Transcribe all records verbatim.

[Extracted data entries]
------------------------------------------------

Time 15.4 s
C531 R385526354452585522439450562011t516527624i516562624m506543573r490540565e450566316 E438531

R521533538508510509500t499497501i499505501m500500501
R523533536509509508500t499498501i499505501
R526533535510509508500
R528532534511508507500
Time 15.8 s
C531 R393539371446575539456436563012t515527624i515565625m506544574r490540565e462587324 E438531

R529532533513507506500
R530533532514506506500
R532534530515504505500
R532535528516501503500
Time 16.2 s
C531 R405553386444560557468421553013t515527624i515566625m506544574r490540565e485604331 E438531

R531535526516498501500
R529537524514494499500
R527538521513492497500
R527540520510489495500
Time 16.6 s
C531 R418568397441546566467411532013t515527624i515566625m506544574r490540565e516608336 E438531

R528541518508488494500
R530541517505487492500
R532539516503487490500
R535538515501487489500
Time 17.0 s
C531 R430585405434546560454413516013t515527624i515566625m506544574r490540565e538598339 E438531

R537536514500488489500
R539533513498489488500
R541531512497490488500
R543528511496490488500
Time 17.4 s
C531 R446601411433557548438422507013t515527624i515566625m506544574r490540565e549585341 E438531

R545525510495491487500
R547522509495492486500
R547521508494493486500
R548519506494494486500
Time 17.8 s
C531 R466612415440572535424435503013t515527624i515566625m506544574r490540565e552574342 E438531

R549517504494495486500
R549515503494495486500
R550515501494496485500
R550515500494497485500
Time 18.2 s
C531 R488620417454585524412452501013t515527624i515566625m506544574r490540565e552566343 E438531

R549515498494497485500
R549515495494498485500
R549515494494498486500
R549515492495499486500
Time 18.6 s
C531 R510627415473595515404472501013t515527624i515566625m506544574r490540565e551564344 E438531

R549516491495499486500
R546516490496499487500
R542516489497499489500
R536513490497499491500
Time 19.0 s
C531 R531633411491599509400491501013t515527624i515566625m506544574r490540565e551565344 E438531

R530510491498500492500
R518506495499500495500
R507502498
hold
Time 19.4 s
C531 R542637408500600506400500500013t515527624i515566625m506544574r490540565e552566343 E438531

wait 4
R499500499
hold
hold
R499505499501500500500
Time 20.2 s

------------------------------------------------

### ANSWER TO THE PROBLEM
Time 15.4 s
C531 R385526354452585522439450562011t516527624i516562624m506543573r490540565e450566316 E438531

R521533538508510509500t499497501i499505501m500500501
R523533536509509508500t499498501i499505501
R526533535510509508500
R528532534511508507500
Time 15.8 s
C531 R393539371446575539456436563012t515527624i515565625m506544574r490540565e462587324 E438531

R529532533513507506500
R530533532514506506500
R532534530515504505500
R532535528516501503500
Time 16.2 s
C531 R405553386444560557468421553013t515527624i515566625m506544574r490540565e485604331 E438531

R531535526516498501500
R529537524514494499500
R527538521513492497500
R527540520510489495500
Time 16.6 s
C531 R418568397441546566467411532013t515527624i515566625m506544574r490540565e516608336 E438531

R528541518508488494500
R530541517505487492500
R532539516503487490500
R535538515501487489500
Time 17.0 s
C531 R430585405434546560454413516013t515527624i515566625m506544574r490540565e538598339 E438531

R537536514500488489500
R539533513498489488500
R541531512497490488500
R543528511496490488500
Time 17.4 s
C531 R446601411433557548438422507013t515527624i515566625m506544574r490540565e549585341 E438531

R545525510495491487500
R547522509495492486500
R547521508494493486500
R548519506494494486500
Time 17.8 s
C531 R466612415440572535424435503013t515527624i515566625m506544574r490540565e552574342 E438531

R549517504494495486500
R549515503494495486500
R550515501494496485500
R550515500494497485500
Time 18.2 s
C531 R488620417454585524412452501013t515527624i515566625m506544574r490540565e552566343 E438531

R549515498494497485500
R549515495494498485500
R549515494494498486500
R549515492495499486500
Time 18.6 s
C531 R510627415473595515404472501013t515527624i515566625m506544574r490540565e551564344 E438531

R549516491495499486500
R546516490496499487500
R542516489497499489500
R536513490497499491500
Time 19.0 s
C531 R531633411491599509400491501013t515527624i515566625m506544574r490540565e551565344 E438531

R530510491498500492500
R518506495499500495500
R507502498
hold
Time 19.4 s
C531 R542637408500600506400500500013t515527624i515566625m506544574r490540565e552566343 E438531

wait 4
R499500499
hold
hold
R499505499501500500500
Time 20.2 s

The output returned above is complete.